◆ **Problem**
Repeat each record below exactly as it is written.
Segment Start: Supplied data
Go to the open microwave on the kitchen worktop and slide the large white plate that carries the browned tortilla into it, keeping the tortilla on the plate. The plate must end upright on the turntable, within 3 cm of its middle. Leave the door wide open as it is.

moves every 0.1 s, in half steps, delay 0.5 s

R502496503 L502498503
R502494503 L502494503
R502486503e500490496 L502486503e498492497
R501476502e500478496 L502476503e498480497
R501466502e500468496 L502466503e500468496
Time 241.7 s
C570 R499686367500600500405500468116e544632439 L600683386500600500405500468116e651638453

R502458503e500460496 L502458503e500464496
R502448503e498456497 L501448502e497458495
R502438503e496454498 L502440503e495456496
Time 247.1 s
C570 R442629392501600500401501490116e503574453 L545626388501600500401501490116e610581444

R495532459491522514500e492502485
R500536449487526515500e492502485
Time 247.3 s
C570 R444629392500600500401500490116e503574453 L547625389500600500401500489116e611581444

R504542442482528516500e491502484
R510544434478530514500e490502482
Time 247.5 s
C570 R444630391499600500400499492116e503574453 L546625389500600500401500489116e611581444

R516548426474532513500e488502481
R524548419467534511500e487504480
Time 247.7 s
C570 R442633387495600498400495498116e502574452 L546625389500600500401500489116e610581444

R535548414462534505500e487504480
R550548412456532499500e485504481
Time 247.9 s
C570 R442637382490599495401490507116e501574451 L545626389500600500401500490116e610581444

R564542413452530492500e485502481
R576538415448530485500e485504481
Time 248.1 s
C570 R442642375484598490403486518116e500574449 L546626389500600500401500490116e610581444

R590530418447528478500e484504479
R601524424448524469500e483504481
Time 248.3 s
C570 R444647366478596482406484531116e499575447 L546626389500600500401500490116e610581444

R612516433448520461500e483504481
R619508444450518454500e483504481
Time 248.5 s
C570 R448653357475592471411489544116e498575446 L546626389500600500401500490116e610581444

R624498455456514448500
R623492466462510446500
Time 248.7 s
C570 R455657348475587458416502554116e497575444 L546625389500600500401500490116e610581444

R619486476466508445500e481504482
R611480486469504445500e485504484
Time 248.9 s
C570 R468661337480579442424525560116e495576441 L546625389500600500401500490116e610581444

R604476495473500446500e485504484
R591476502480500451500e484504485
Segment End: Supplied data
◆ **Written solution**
Go to the open microwave on the kitchen worktop and slide the large white plate that carries the browned tortilla into it, keeping the tortilla on the plate. The plate must end upright on the turntable, within 3 cm of its middle. Leave the door wide open as it is.

moves every 0.1 s, in half steps, delay 0.5 s

R502496503 L502498503
R502494503 L502494503
R502486503e500490496 L502486503e498492497
R501476502e500478496 L502476503e498480497
R501466502e500468496 L502466503e500468496
Time 241.7 s
C570 R499686367500600500405500468116e544632439 L600683386500600500405500468116e651638453

R502458503e500460496 L502458503e500464496
R502448503e498456497 L501448502e497458495
R502438503e496454498 L502440503e495456496
Time 247.1 s
C570 R442629392501600500401501490116e503574453 L545626388501600500401501490116e610581444

R495532459491522514500e492502485
R500536449487526515500e492502485
Time 247.3 s
C570 R444629392500600500401500490116e503574453 L547625389500600500401500489116e611581444

R504542442482528516500e491502484
R510544434478530514500e490502482
Time 247.5 s
C570 R444630391499600500400499492116e503574453 L546625389500600500401500489116e611581444

R516548426474532513500e488502481
R524548419467534511500e487504480
Time 247.7 s
C570 R442633387495600498400495498116e502574452 L546625389500600500401500489116e610581444

R535548414462534505500e487504480
R550548412456532499500e485504481
Time 247.9 s
C570 R442637382490599495401490507116e501574451 L545626389500600500401500490116e610581444

R564542413452530492500e485502481
R576538415448530485500e485504481
Time 248.1 s
C570 R442642375484598490403486518116e500574449 L546626389500600500401500490116e610581444

R590530418447528478500e484504479
R601524424448524469500e483504481
Time 248.3 s
C570 R444647366478596482406484531116e499575447 L546626389500600500401500490116e610581444

R612516433448520461500e483504481
R619508444450518454500e483504481
Time 248.5 s
C570 R448653357475592471411489544116e498575446 L546626389500600500401500490116e610581444

R624498455456514448500
R623492466462510446500
Time 248.7 s
C570 R455657348475587458416502554116e497575444 L546625389500600500401500490116e610581444

R619486476466508445500e481504482
R611480486469504445500e485504484
Time 248.9 s
C570 R468661337480579442424525560116e495576441 L546625389500600500401500490116e610581444

R604476495473500446500e485504484
R591476502480500451500e484504485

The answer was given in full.